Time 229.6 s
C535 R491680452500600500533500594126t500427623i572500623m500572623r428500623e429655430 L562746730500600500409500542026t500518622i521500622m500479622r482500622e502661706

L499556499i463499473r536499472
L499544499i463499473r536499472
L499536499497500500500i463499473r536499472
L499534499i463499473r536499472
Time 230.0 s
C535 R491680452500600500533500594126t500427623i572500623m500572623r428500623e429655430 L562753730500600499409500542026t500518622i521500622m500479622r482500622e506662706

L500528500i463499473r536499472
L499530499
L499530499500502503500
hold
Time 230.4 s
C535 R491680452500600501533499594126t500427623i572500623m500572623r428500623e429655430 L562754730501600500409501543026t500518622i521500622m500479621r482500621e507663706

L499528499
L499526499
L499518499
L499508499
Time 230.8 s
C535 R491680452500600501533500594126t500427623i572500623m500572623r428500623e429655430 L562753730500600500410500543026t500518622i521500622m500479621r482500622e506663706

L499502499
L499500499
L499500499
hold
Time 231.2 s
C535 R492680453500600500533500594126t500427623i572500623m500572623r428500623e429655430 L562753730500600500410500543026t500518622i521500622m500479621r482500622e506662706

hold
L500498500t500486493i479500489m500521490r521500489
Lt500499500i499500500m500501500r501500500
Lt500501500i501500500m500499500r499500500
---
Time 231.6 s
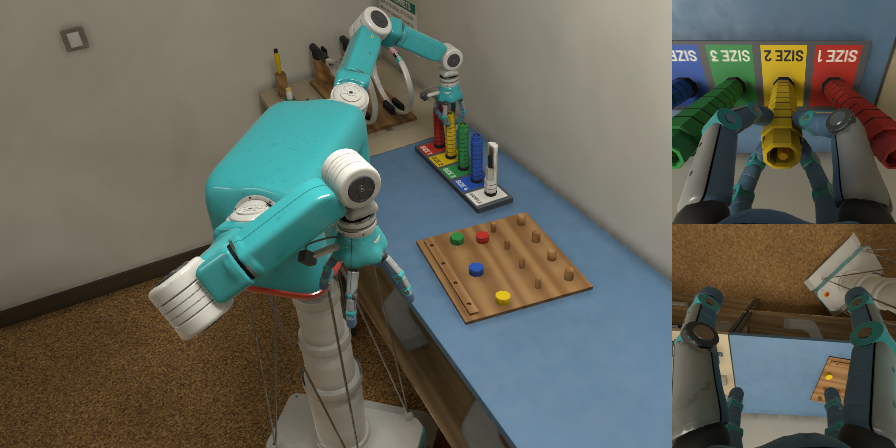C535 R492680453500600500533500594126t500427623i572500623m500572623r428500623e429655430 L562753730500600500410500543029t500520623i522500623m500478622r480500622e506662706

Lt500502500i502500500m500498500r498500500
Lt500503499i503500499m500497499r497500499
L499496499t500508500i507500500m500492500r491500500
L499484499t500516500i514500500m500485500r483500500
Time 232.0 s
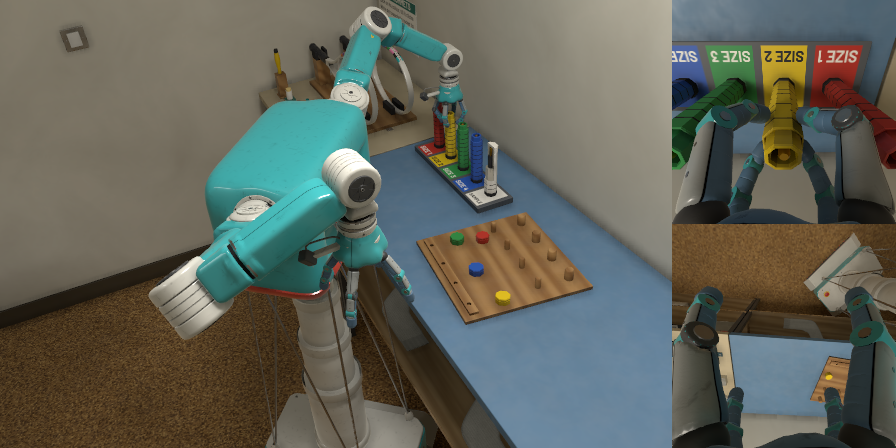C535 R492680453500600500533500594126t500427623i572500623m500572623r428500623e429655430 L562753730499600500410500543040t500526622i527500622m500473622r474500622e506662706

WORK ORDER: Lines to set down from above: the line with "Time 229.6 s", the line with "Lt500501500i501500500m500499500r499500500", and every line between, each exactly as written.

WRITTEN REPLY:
Time 229.6 s
C535 R491680452500600500533500594126t500427623i572500623m500572623r428500623e429655430 L562746730500600500409500542026t500518622i521500622m500479622r482500622e502661706

L499556499i463499473r536499472
L499544499i463499473r536499472
L499536499497500500500i463499473r536499472
L499534499i463499473r536499472
Time 230.0 s
C535 R491680452500600500533500594126t500427623i572500623m500572623r428500623e429655430 L562753730500600499409500542026t500518622i521500622m500479622r482500622e506662706

L500528500i463499473r536499472
L499530499
L499530499500502503500
hold
Time 230.4 s
C535 R491680452500600501533499594126t500427623i572500623m500572623r428500623e429655430 L562754730501600500409501543026t500518622i521500622m500479621r482500621e507663706

L499528499
L499526499
L499518499
L499508499
Time 230.8 s
C535 R491680452500600501533500594126t500427623i572500623m500572623r428500623e429655430 L562753730500600500410500543026t500518622i521500622m500479621r482500622e506663706

L499502499
L499500499
L499500499
hold
Time 231.2 s
C535 R492680453500600500533500594126t500427623i572500623m500572623r428500623e429655430 L562753730500600500410500543026t500518622i521500622m500479621r482500622e506662706

hold
L500498500t500486493i479500489m500521490r521500489
Lt500499500i499500500m500501500r501500500
Lt500501500i501500500m500499500r499500500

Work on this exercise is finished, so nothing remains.